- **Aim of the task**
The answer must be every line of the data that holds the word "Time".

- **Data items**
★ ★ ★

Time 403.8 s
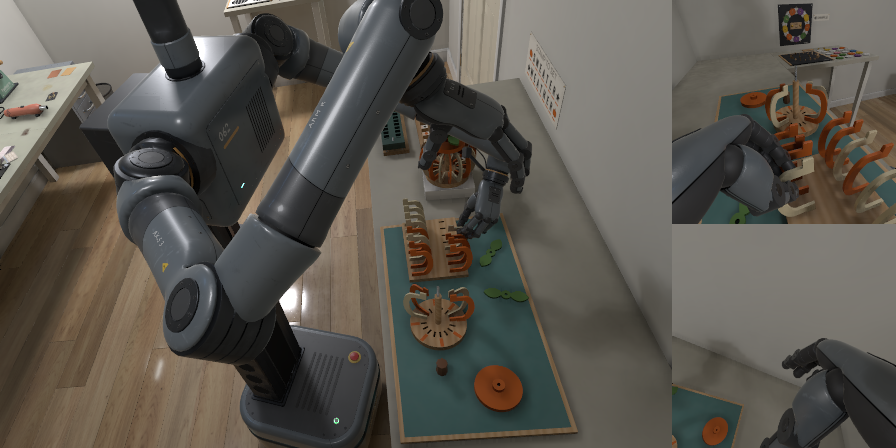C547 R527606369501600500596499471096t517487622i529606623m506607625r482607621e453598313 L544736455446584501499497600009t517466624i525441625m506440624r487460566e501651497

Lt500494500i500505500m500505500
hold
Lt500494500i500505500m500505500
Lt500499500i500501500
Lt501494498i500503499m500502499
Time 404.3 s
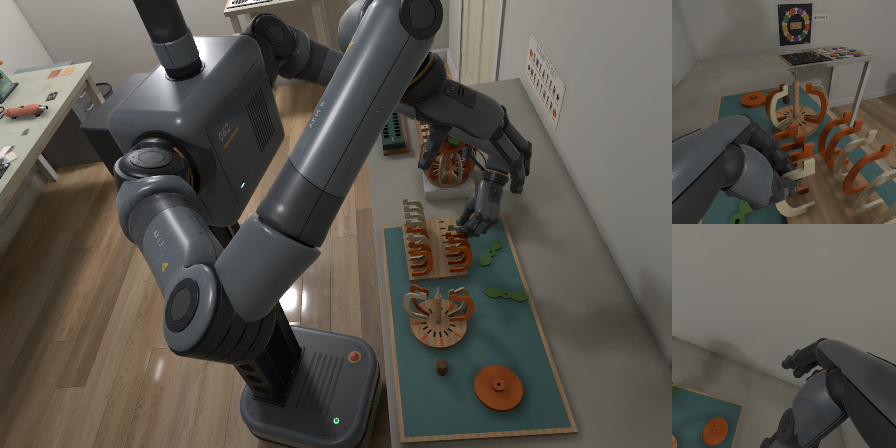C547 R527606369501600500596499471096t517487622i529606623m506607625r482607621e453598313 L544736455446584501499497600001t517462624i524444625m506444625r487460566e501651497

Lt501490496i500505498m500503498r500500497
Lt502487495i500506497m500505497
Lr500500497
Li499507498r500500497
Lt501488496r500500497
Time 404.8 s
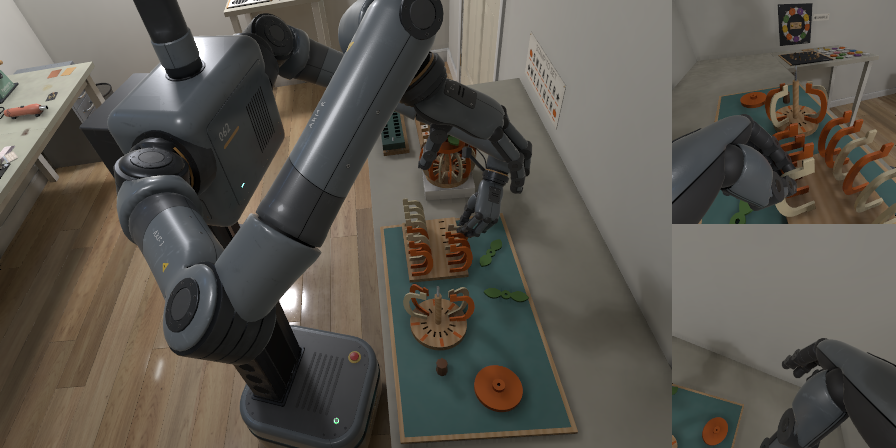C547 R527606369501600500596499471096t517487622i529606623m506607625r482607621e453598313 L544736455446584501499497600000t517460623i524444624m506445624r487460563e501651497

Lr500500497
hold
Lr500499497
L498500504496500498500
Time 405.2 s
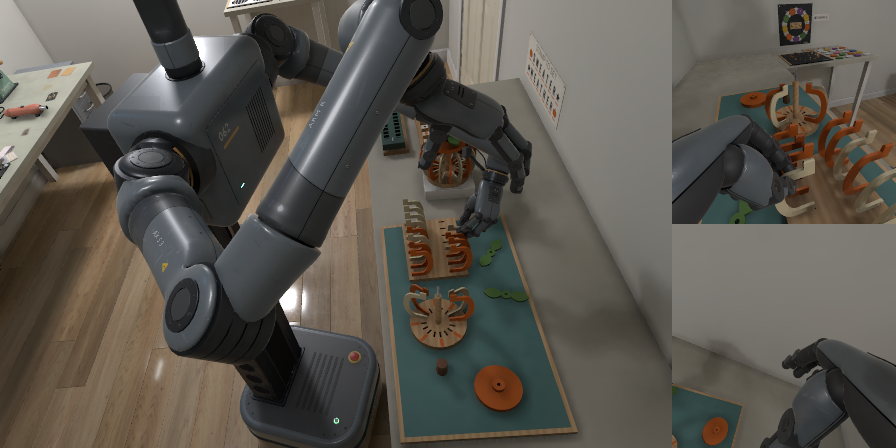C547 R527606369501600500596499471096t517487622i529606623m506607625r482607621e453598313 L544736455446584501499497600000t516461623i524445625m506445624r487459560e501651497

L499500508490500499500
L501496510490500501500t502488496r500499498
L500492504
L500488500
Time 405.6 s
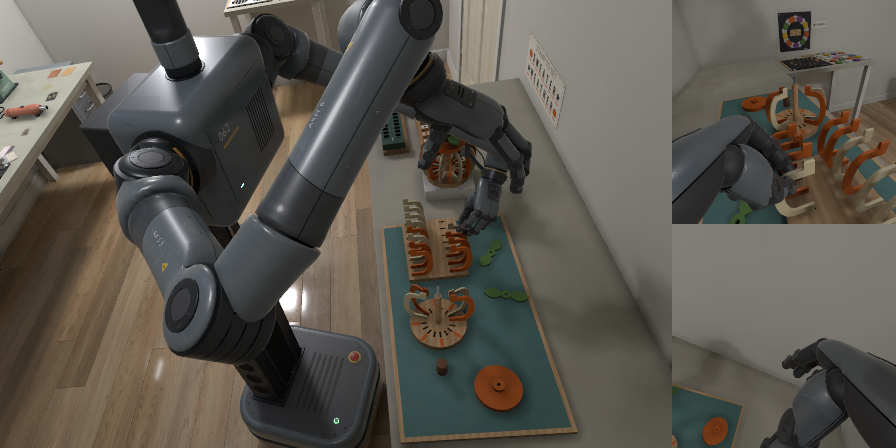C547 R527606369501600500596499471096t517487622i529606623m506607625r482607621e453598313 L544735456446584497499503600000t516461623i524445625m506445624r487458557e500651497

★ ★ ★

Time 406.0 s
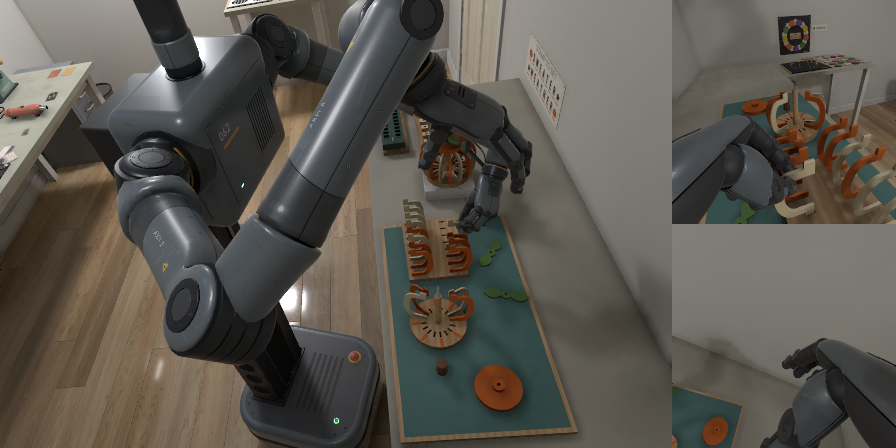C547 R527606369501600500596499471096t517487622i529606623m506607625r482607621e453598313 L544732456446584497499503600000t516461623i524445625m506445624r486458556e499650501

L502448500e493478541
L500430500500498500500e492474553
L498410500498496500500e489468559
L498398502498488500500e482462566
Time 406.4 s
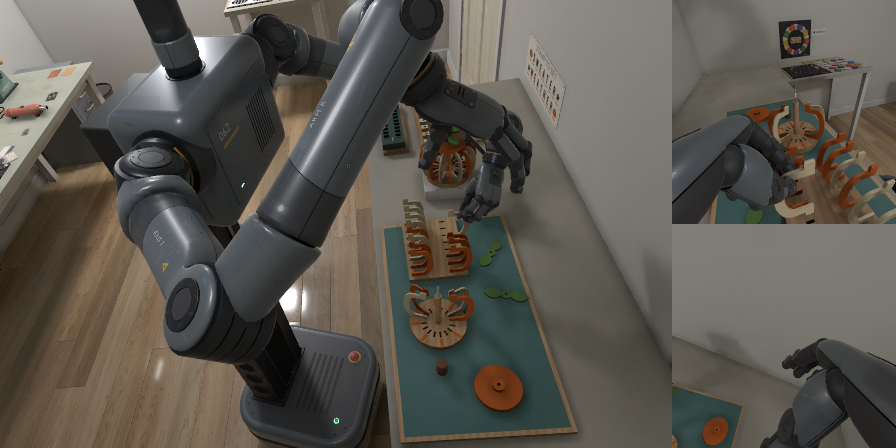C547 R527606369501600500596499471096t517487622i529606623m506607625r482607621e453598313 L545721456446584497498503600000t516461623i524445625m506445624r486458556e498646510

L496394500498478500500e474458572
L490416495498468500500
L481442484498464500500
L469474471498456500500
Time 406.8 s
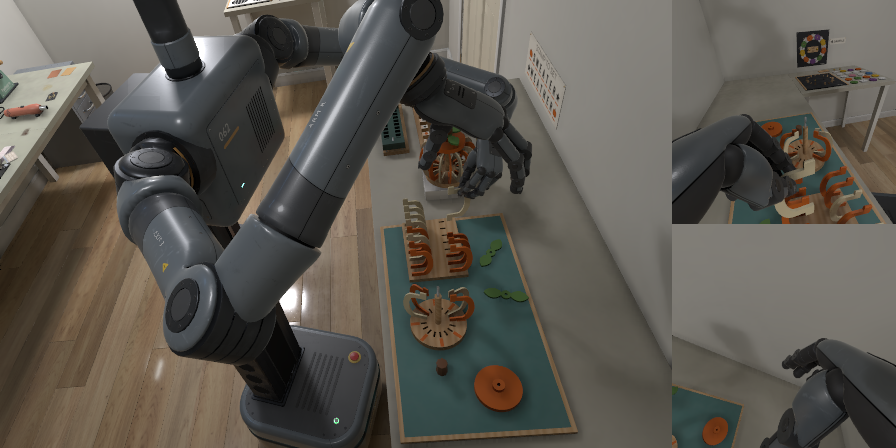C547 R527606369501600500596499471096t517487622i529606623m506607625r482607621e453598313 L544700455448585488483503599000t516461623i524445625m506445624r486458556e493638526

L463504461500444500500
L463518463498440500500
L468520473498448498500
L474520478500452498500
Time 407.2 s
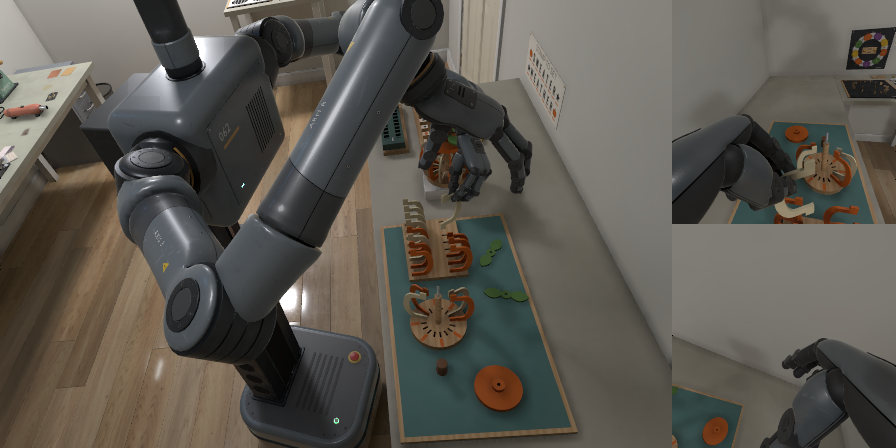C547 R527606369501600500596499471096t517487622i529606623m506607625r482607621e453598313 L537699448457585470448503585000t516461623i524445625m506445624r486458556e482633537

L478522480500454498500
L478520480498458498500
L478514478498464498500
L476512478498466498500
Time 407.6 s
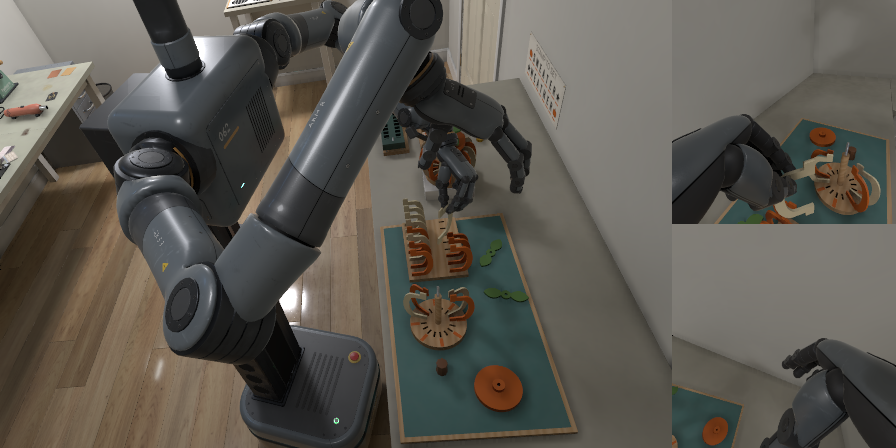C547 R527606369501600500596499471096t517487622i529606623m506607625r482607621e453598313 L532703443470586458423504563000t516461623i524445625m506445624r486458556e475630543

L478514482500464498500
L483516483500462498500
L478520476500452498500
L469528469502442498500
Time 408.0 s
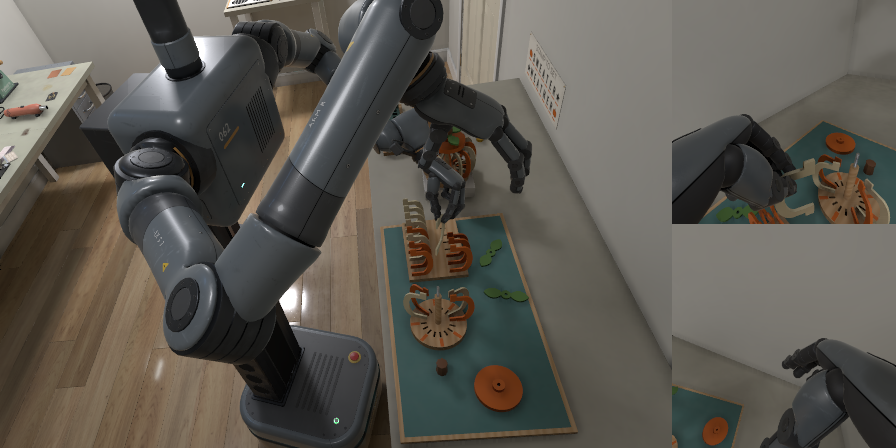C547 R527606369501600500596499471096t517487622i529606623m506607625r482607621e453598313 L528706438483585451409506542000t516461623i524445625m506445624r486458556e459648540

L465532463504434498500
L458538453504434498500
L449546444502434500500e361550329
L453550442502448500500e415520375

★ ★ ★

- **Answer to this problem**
Time 403.8 s
Time 404.3 s
Time 404.8 s
Time 405.2 s
Time 405.6 s
Time 406.0 s
Time 406.4 s
Time 406.8 s
Time 407.2 s
Time 407.6 s
Time 408.0 s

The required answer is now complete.